Everybody has a good sense of the relative value of those generalist journals, especially across subfields. The more valuable information is how each subfield sees its own specialty journals. After all, how many ancient philosophers have a sense of the aesthetics ranking, or how many 20th c. continentals have a good sense of the ranking for logic and philosophy of mathematics?

Some subfields, of course, have more specialist outlets than others. Aesthetics has a lot, but LEMM doesn't really. So some subfields may not really have a top tier, and instead replace that with a subset of the top generalist venues.
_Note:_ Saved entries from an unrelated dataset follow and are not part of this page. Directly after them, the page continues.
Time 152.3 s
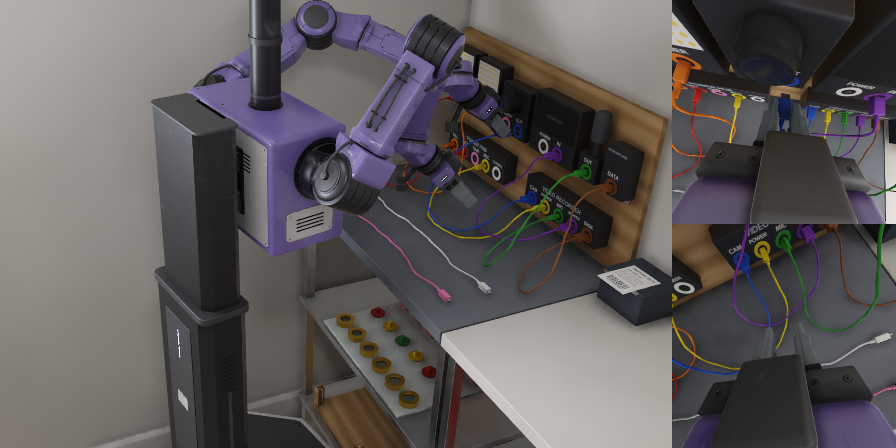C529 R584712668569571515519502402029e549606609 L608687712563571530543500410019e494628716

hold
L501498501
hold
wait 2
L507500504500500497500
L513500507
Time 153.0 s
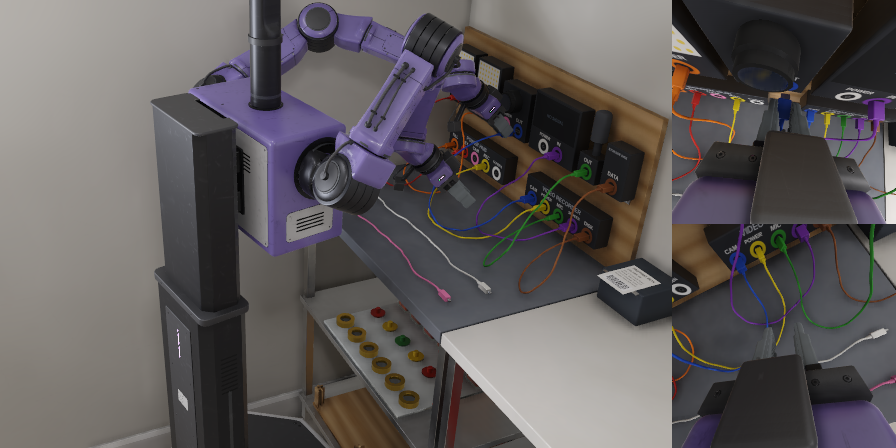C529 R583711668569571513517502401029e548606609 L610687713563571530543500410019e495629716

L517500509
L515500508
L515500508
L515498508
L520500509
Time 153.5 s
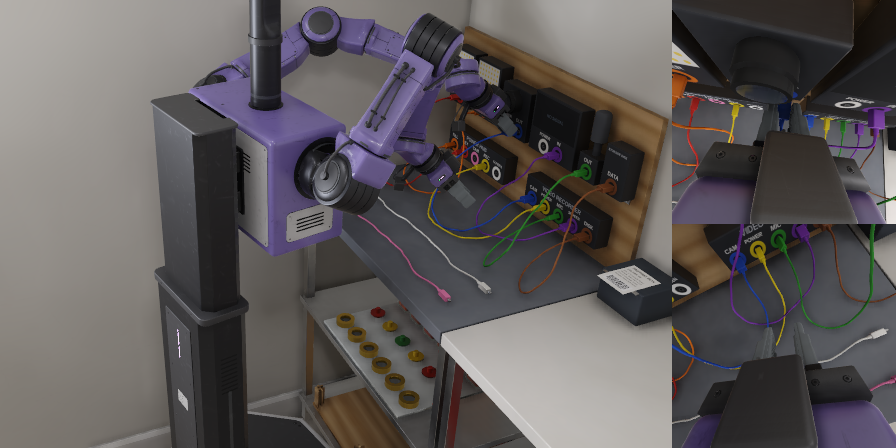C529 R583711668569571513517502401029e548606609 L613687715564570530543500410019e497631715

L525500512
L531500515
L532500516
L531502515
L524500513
But... yeah. I took the question to be about specialist venues, which is why the inclusion of generalist venues like PR, PPQ, Noûs, Mind, AJP, CJP, etc. seems weird. An interesting but separate question would be which generalist journals are generally friendly outlets for work in a given subfield. (Wher eby 'generally friendly' I mean that it publishes work in that subfield regularly, rather than only occasionally.)

History is the best.

For general history (modern, ancient, etc), JHP is clearly top. I’d rank ‘Archiv’ above HPQ, and equal to BJHP. (Also, my eye is twitching at all the misspellings of ‘Geschichte’. :) ) I’d also rank Review of Metaphysics and Epoche as ever so slightly below HPQ. I also think some of the above lists are missing some more recent, important journals and some on the up and up. So:

A+: JHP, Phil Review
A: BJHP, Archiv für GeschicHte der Philosophie, Phil Imprint
A-: HPQ, Ergo
B+: Epoché, Review of Metaphysics
B: Inquiry, Journal of the History of Ideas

Religion grad

Philosophy of religion:

Tier 1 - Oxford Studies in Phil Religion (though it’s semi- invite only which sucks), Faith and Philosophy

Tier 2 - Religious Studies, International Journal for Philosophy of Religion, European Journal for Philosophy of Religion

Tier 3 - Philosophia Christi, Sophia

The tiers above are ordered.

I have heard of these but mostly ignore them - American Catholic Philosophical Quarterly, The Heythrop Journal

Inactive - Philo

another historian

@History is the best: I agree with your ranking. Not sure why HPQ is so high. Though I would put Inquiry in at least the A- range (for me it's clearly above HPQ, Review of Metaphysics, Epoche).

grad student

Any rankings for epistemology specifically?